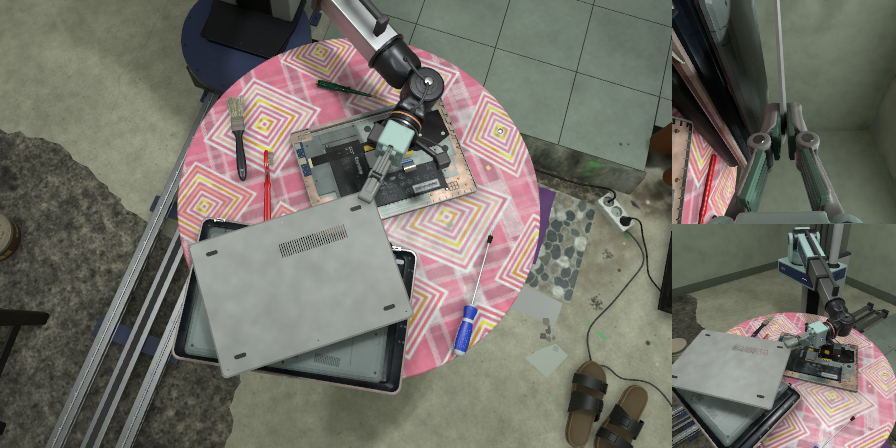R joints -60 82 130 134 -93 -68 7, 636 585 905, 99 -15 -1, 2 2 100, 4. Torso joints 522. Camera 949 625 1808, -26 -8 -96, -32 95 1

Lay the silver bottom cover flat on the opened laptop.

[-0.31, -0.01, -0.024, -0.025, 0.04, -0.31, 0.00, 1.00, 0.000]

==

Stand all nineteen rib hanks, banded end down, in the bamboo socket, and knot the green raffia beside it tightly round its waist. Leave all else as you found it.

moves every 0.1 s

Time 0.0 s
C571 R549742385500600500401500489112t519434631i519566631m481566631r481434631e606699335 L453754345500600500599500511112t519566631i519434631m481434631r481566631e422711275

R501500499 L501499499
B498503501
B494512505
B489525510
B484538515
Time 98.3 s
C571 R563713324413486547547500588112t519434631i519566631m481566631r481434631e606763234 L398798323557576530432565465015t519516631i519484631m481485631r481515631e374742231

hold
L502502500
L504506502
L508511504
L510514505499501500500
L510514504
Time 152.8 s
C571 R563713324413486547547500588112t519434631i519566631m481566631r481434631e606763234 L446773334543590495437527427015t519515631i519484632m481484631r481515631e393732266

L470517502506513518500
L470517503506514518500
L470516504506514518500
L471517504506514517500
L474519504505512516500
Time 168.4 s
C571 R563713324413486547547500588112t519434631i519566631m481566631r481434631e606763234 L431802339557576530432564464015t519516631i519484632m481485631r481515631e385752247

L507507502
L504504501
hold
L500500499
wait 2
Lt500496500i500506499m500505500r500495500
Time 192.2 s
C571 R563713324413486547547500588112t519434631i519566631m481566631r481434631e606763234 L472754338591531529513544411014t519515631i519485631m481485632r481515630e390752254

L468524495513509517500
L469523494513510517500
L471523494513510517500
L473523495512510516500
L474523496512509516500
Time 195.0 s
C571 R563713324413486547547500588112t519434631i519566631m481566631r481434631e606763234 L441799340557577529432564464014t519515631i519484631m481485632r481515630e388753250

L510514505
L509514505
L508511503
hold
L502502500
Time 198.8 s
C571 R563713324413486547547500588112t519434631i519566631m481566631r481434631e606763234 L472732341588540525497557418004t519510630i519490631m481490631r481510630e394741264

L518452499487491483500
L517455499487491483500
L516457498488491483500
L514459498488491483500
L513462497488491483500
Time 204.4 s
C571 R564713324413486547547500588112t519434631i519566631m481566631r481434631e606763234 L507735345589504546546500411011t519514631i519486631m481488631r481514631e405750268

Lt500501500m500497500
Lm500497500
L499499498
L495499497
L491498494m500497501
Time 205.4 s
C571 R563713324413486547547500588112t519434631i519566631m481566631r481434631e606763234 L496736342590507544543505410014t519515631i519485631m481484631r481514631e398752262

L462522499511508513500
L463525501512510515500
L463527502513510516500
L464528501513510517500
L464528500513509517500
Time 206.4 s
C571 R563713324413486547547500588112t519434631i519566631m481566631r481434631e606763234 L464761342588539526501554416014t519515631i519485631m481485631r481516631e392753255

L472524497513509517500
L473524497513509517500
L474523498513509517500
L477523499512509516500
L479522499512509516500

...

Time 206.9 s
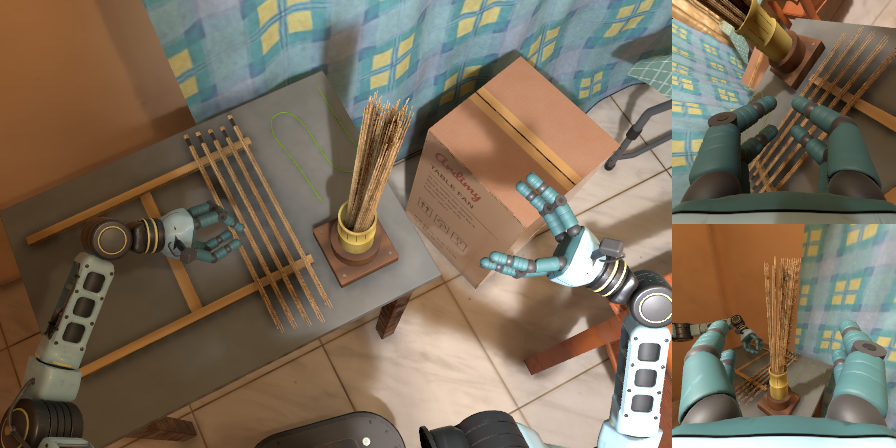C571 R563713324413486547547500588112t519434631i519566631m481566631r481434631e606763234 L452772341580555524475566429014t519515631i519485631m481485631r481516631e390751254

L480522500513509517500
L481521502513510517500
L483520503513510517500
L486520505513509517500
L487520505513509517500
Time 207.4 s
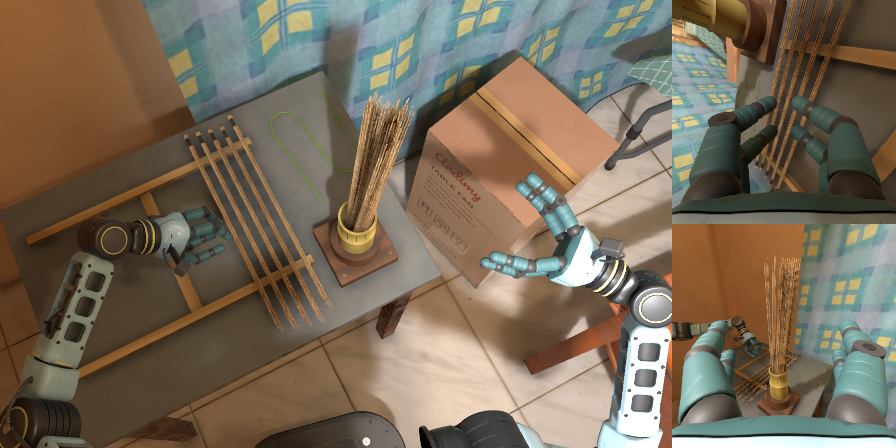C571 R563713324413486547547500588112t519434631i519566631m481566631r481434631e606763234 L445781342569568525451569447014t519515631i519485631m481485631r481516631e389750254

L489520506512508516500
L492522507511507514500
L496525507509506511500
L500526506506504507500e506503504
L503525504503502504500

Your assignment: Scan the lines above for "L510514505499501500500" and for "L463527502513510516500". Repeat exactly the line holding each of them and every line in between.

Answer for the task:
L510514505499501500500
L510514504
Time 152.8 s
C571 R563713324413486547547500588112t519434631i519566631m481566631r481434631e606763234 L446773334543590495437527427015t519515631i519484632m481484631r481515631e393732266

L470517502506513518500
L470517503506514518500
L470516504506514518500
L471517504506514517500
L474519504505512516500
Time 168.4 s
C571 R563713324413486547547500588112t519434631i519566631m481566631r481434631e606763234 L431802339557576530432564464015t519516631i519484632m481485631r481515631e385752247

L507507502
L504504501
hold
L500500499
wait 2
Lt500496500i500506499m500505500r500495500
Time 192.2 s
C571 R563713324413486547547500588112t519434631i519566631m481566631r481434631e606763234 L472754338591531529513544411014t519515631i519485631m481485632r481515630e390752254

L468524495513509517500
L469523494513510517500
L471523494513510517500
L473523495512510516500
L474523496512509516500
Time 195.0 s
C571 R563713324413486547547500588112t519434631i519566631m481566631r481434631e606763234 L441799340557577529432564464014t519515631i519484631m481485632r481515630e388753250

L510514505
L509514505
L508511503
hold
L502502500
Time 198.8 s
C571 R563713324413486547547500588112t519434631i519566631m481566631r481434631e606763234 L472732341588540525497557418004t519510630i519490631m481490631r481510630e394741264

L518452499487491483500
L517455499487491483500
L516457498488491483500
L514459498488491483500
L513462497488491483500
Time 204.4 s
C571 R564713324413486547547500588112t519434631i519566631m481566631r481434631e606763234 L507735345589504546546500411011t519514631i519486631m481488631r481514631e405750268

Lt500501500m500497500
Lm500497500
L499499498
L495499497
L491498494m500497501
Time 205.4 s
C571 R563713324413486547547500588112t519434631i519566631m481566631r481434631e606763234 L496736342590507544543505410014t519515631i519485631m481484631r481514631e398752262

L462522499511508513500
L463525501512510515500
L463527502513510516500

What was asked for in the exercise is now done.